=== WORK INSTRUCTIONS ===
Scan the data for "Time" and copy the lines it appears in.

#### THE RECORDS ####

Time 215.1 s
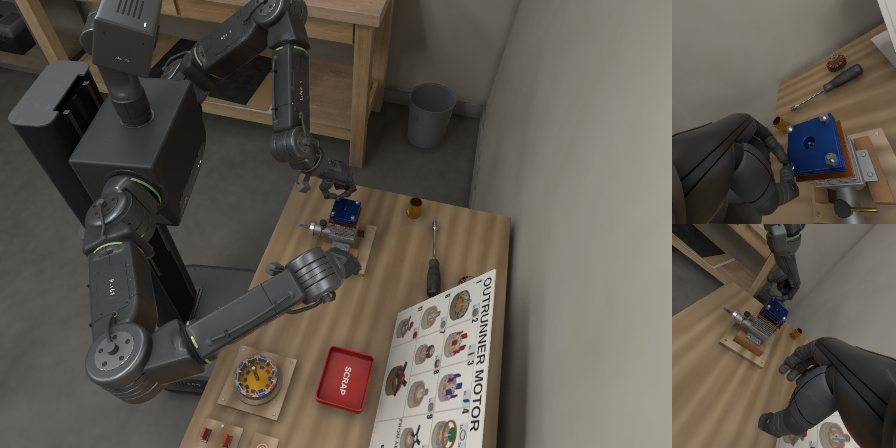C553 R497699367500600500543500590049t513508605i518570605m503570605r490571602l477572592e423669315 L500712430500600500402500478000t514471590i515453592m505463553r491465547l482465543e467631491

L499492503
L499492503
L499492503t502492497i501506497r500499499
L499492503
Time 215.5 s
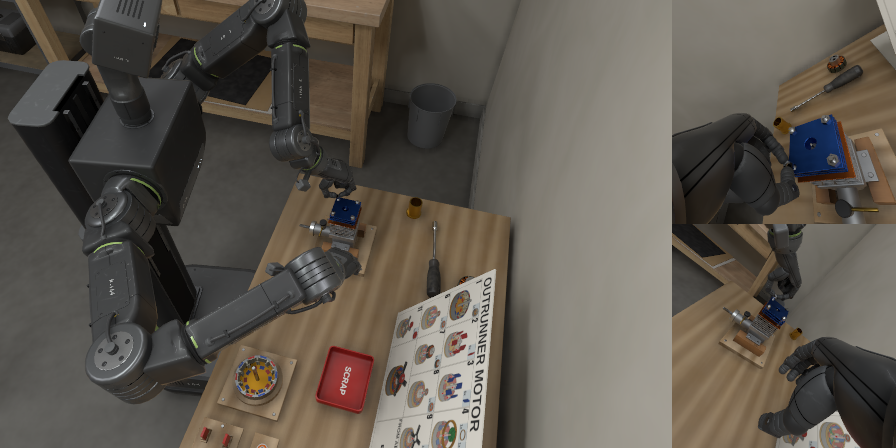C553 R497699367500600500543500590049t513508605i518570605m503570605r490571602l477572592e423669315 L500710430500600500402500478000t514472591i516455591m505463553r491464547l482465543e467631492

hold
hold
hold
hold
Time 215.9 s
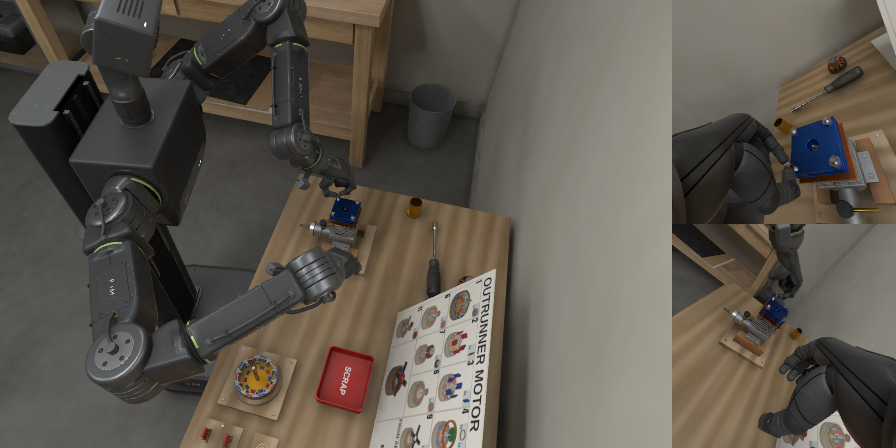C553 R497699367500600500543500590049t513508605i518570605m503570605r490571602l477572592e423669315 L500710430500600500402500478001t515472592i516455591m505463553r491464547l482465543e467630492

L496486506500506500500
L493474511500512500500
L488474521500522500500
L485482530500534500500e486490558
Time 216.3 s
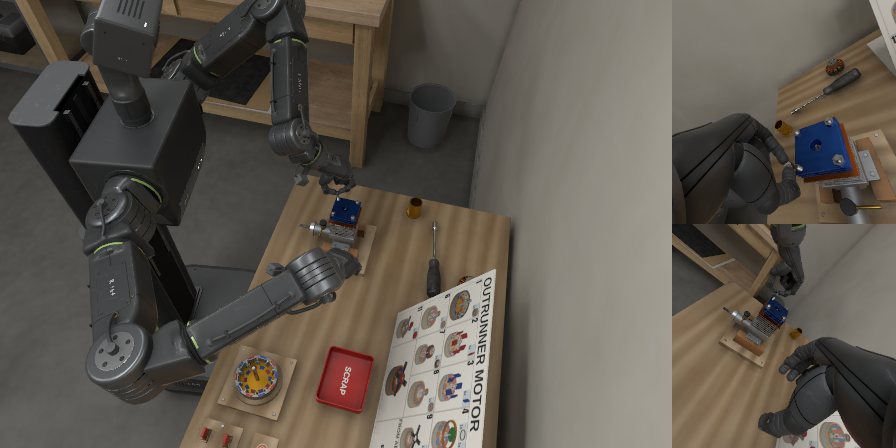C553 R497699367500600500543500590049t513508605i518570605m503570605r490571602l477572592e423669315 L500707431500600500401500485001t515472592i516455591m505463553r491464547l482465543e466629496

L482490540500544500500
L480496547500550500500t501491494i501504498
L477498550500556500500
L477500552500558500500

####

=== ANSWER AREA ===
Time 215.1 s
Time 215.5 s
Time 215.9 s
Time 216.3 s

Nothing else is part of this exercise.